Ten years on from his previous film, Advertising & the End of the World, renowned media scholar Sut Jhally follows up by exploring the since-escalating devastating personal and environmental fallouts of advertising and the near-totalising commercial culture. The film tracks the emergence of the advertising industry in the early 20th century to the full-scale commercialisation of the culture today, identifying the myth running throughout all of advertising: the idea that corporate brands and consumer goods are the keys to human happiness and fulfilment.
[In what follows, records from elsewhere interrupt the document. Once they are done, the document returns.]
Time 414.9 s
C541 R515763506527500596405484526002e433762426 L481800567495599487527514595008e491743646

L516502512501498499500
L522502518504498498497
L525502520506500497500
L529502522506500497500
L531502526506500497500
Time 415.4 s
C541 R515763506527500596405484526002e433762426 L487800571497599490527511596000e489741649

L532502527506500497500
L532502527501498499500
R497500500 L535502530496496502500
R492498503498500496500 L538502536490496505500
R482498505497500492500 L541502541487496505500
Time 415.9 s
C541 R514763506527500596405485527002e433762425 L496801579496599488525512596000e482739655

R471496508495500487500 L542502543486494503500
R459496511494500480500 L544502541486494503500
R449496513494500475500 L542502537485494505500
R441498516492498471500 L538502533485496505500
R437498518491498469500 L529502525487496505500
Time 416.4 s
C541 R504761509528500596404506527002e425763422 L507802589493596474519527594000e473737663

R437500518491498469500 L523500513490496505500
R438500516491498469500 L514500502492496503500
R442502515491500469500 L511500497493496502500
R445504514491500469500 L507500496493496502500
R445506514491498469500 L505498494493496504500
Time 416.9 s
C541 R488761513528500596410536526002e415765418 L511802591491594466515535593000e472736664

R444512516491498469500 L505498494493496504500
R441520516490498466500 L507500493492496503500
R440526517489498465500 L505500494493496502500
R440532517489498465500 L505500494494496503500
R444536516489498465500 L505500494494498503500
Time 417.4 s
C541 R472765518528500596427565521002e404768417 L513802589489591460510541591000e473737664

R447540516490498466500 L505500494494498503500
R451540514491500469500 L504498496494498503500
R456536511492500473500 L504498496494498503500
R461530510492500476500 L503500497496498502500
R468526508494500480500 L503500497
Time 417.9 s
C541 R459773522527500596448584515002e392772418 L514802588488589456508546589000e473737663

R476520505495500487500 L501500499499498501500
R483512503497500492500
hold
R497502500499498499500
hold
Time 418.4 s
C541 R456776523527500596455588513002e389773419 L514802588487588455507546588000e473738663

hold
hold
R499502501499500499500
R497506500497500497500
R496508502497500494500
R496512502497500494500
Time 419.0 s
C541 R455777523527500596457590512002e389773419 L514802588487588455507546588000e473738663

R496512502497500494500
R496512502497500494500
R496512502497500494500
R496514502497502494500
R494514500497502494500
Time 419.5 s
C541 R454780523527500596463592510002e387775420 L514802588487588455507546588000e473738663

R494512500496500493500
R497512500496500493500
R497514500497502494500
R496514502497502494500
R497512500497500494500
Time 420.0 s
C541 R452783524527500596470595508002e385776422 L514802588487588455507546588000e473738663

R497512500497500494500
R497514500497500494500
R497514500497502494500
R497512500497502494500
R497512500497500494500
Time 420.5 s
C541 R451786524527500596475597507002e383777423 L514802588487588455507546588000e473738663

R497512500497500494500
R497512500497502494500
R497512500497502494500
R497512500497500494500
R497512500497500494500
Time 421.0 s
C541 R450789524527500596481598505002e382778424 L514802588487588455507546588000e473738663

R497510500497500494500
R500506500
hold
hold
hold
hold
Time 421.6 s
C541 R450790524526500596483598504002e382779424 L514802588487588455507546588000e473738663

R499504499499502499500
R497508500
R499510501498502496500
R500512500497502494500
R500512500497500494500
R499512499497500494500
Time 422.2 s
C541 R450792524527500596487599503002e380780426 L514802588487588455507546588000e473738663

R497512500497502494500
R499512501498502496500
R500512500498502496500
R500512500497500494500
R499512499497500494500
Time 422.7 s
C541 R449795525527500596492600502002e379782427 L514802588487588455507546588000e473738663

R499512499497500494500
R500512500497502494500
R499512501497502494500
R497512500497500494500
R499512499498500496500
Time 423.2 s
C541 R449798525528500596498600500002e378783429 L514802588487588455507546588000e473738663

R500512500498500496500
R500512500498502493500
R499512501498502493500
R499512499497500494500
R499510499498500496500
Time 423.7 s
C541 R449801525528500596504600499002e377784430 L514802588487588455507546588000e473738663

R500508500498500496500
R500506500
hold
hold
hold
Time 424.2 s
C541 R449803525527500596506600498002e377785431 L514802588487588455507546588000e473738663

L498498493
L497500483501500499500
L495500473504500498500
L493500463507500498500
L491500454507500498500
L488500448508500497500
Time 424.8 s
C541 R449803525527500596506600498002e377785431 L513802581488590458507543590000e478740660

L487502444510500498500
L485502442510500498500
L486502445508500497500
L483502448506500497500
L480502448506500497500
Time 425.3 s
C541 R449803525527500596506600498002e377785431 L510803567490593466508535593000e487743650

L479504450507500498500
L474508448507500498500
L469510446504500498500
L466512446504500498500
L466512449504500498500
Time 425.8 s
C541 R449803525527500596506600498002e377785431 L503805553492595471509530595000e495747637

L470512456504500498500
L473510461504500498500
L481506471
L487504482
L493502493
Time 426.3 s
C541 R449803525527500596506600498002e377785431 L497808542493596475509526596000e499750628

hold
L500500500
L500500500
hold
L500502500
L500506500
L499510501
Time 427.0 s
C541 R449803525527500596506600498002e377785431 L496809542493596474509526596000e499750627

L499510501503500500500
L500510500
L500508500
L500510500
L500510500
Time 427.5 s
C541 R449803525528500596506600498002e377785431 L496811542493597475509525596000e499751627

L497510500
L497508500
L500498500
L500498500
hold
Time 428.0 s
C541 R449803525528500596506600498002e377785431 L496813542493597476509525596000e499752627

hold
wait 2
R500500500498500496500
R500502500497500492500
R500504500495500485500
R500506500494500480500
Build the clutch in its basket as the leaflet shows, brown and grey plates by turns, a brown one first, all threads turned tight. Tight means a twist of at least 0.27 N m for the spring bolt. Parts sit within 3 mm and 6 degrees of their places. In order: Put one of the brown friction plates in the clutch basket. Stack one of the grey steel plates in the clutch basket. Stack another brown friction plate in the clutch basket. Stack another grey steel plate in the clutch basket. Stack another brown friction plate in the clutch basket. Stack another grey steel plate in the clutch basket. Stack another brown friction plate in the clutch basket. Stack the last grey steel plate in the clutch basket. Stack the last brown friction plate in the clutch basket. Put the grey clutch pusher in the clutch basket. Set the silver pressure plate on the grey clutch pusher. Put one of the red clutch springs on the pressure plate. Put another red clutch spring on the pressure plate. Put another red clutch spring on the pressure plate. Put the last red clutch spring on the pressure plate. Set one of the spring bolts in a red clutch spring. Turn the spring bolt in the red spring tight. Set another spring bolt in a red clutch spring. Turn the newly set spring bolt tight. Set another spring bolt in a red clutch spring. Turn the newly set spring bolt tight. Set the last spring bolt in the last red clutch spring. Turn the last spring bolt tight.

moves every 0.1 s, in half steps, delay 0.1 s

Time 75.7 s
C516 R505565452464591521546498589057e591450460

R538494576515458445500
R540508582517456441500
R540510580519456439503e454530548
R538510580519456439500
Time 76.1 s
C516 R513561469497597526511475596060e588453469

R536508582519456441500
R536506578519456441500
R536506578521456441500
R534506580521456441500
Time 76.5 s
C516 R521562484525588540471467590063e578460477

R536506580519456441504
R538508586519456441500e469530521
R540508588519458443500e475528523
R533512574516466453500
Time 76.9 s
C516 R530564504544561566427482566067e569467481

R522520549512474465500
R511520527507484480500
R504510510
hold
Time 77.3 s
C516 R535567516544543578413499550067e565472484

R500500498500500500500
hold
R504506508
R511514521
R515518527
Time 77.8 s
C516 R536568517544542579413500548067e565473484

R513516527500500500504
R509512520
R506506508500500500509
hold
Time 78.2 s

We see how this powerful narrative, backed by billions of dollars a year and propagated by clever manipulative minds, has blinded us to the catastrophic costs of ever-accelerating rates of consumption. The result is a powerful film that unpacks fundamental issues surrounding commercialism, media culture, social well-being, environmental degradation, and the dichotomy between capitalism and democracy.
Nothing to Hide questions the growing surveillance state and its acceptance by the general public through the thought-terminating cliché, “If you’ve got nothing to hide, you’ve got nothing to fear” argument. What is shown is that this logic is incredibly complacent and dangerous, even just from a historical perspective, considering authoritarian regimes, past and present. Nothing to Hide sets out to turn this acquiescence around, by weaving together expert commentary through real-life examples. A person agrees to be tracked as part of a small experiment, to show a small insight into the sorts of data trails that are revealed throughout our every-day lives. What is extrapolated from there is the incredible power and insight into our lives that these technologies provide. Insights which corporations and governments alike use for social control and profiling. What kind of society is being perpetuated for ourselves and future generations?
The Coming War on China is a warning that nuclear war is not only imaginable, but a ‘contingency,’ says the Pentagon. The greatest build-up of NATO military forces since the Second World War is under way on the western borders of Russia, and some 400 American military bases encircle China with missiles, bombers, warships and nuclear weapons. But these happenings are of course not reported as United States antagonism. Instead, there is a familiar drumbeat of war, the kind of the old “yellow peril,” a restoration of the psychology of fear that embedded public consciousness for most of the 20th century. The aim of this film is to break the silence, and as the centenaries of the First World War presently remind us, horrific conflict can begin all too easily. By recounting the secret and forgotten history of the rapacious actions of great power against China throughout the decades, such as the destruction of the Marshall Islands and the Opium wars, The Coming War on China is also a report of an inspiring popular resistance to nuclear weapons, military bases and warmongering of the United States, of which little is known in the West.